Altra serie di errori. Una volta nel porto e dopo l’arresto dei due marò, l’Italia avrebbe dovuto sollevare la questione in sede Onu, chiedere l’aiuto internazionale per risolvere la questione in punta di diritto e per via diplomatica. Il che non solo non è stato fatto, ma l’aiuto internazionale è stato rifiutato di proposito. Monti e Terzi, forse, pensavano di risolvere il problema solo perché si chiamano Monti e Terzi. Aver mostrato, poi, ufficialmente, davanti al mondo intero, che l’Italia concedeva donazioni spontanee ai familiari delle vittime (circa 600 mila euro in totale) è stato apprezzato dalle famiglie dei pescatori (non da tutti i membri di quelle stesse famiglie) che hanno ritirato le denunce, ma agli occhi del mondo è stato la donazione è stata recepita come “risarcimento”, un’ammissione di colpevolezza.
Aver lasciato la materia ai magistrati e non averla subito collocata sul piano diplomatico e politico internazionale, si è rivelata una superficialità, aggravata dal fatto che quando i due marò sono stati fatti rientrare in Italia per il Natale nessun magistrato italiano, così sollecito in alcuni casi nell’invocare l’obbligatorietà dell’azione penale in presenza di un possibile reato, li ha arrestati, né in nome dell’obbligatorietà dell’azione penale, né dell’autonomia e dell’indipendenza della magistratura, con le cui prerogative l’Italia avrebbe potuto contrastare, in maniera pulita ed elegante, le prevaricazioni della polizia (indagini lacunose) e della stessa magistratura indiana. Nulla di tutto questo, e in modo del tutto incomprensibile e illogico.

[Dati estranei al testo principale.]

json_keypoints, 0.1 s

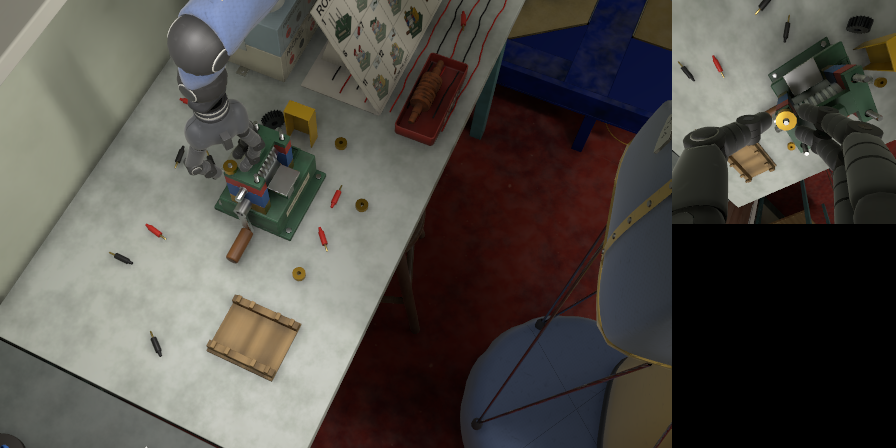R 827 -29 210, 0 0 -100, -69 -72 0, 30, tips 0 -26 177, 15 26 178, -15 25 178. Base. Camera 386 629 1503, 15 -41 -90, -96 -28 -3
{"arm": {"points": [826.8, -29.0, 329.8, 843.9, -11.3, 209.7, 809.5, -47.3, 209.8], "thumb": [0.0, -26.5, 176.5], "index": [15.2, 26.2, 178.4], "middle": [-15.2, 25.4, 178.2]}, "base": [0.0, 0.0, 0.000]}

Aver deciso di non far rientrare i soldati in India è stato poco politico e poco diplomatico, comunque poco dignitoso per un Paese, ma aver sottovalutato le reazioni degli indiani, le implicazioni politiche ed economiche che loro hanno sfruttato benissimo, significa non avere conoscenza di un Paese imponente ed economicamente emergente come l’India. Dove sono le competenze dei nostri diplomatici? Dove sono i nostri servizi segreti? Ancora una volta: non si poteva chiedere informazioni ad altri Paesi amici? All’Inghilterra, per esempio, per decenni Paese coloniale in India, o alla Russia, per esempio, che con l’India fa parte dei Paesi cosiddetti “Brics”? L’ex ministro Terzi, in questo, non ha nessunissima scusante, come non ce l’ha Monti che prima approva la decisione di non far ripartire i due marò e poi vorrebbe far ricadere la colpa sul suo ministro degli Esteri, accusandolo poi di presunti “fini personali”.
Su questa vicenda, gestibile e risolvibile in due giorni, come fanno altri Paesi nelle stesse situazioni, l’Italia ha mostrato che i suoi uomini presunti migliori si sono rivelati inadeguati e quando questi stessi uomini hanno detto che non vedono l’ora che l’incarico termini, beh, il sospiro di sollievo lo tirano gli italiani. Peccato solo che a farne le spese siano due soldati e le loro famiglie.